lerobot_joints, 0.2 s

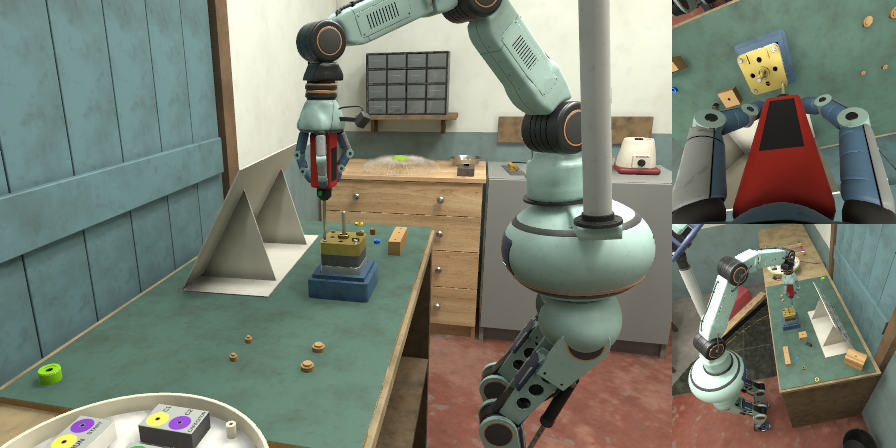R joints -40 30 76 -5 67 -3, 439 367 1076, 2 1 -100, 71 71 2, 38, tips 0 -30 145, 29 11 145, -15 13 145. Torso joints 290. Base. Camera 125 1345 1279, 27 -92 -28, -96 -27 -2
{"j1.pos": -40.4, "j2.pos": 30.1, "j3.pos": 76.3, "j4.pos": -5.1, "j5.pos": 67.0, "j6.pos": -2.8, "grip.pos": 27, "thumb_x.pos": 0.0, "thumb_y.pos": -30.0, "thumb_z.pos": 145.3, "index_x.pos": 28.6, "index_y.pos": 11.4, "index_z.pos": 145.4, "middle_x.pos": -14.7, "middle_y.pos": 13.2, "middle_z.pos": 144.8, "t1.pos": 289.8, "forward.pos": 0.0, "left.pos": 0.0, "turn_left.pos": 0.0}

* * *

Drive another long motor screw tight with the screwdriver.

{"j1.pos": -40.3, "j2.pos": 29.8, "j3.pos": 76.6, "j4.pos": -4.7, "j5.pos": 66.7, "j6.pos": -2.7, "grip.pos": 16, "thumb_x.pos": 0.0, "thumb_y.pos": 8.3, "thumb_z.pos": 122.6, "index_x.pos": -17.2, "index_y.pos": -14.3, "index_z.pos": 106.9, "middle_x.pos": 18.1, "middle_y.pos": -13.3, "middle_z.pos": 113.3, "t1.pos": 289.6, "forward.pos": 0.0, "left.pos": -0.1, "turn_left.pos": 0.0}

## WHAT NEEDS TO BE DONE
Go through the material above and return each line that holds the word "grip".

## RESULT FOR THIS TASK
{"j1.pos": -40.4, "j2.pos": 30.1, "j3.pos": 76.3, "j4.pos": -5.1, "j5.pos": 67.0, "j6.pos": -2.8, "grip.pos": 27, "thumb_x.pos": 0.0, "thumb_y.pos": -30.0, "thumb_z.pos": 145.3, "index_x.pos": 28.6, "index_y.pos": 11.4, "index_z.pos": 145.4, "middle_x.pos": -14.7, "middle_y.pos": 13.2, "middle_z.pos": 144.8, "t1.pos": 289.8, "forward.pos": 0.0, "left.pos": 0.0, "turn_left.pos": 0.0}
{"j1.pos": -40.3, "j2.pos": 29.8, "j3.pos": 76.6, "j4.pos": -4.7, "j5.pos": 66.7, "j6.pos": -2.7, "grip.pos": 16, "thumb_x.pos": 0.0, "thumb_y.pos": 8.3, "thumb_z.pos": 122.6, "index_x.pos": -17.2, "index_y.pos": -14.3, "index_z.pos": 106.9, "middle_x.pos": 18.1, "middle_y.pos": -13.3, "middle_z.pos": 113.3, "t1.pos": 289.6, "forward.pos": 0.0, "left.pos": -0.1, "turn_left.pos": 0.0}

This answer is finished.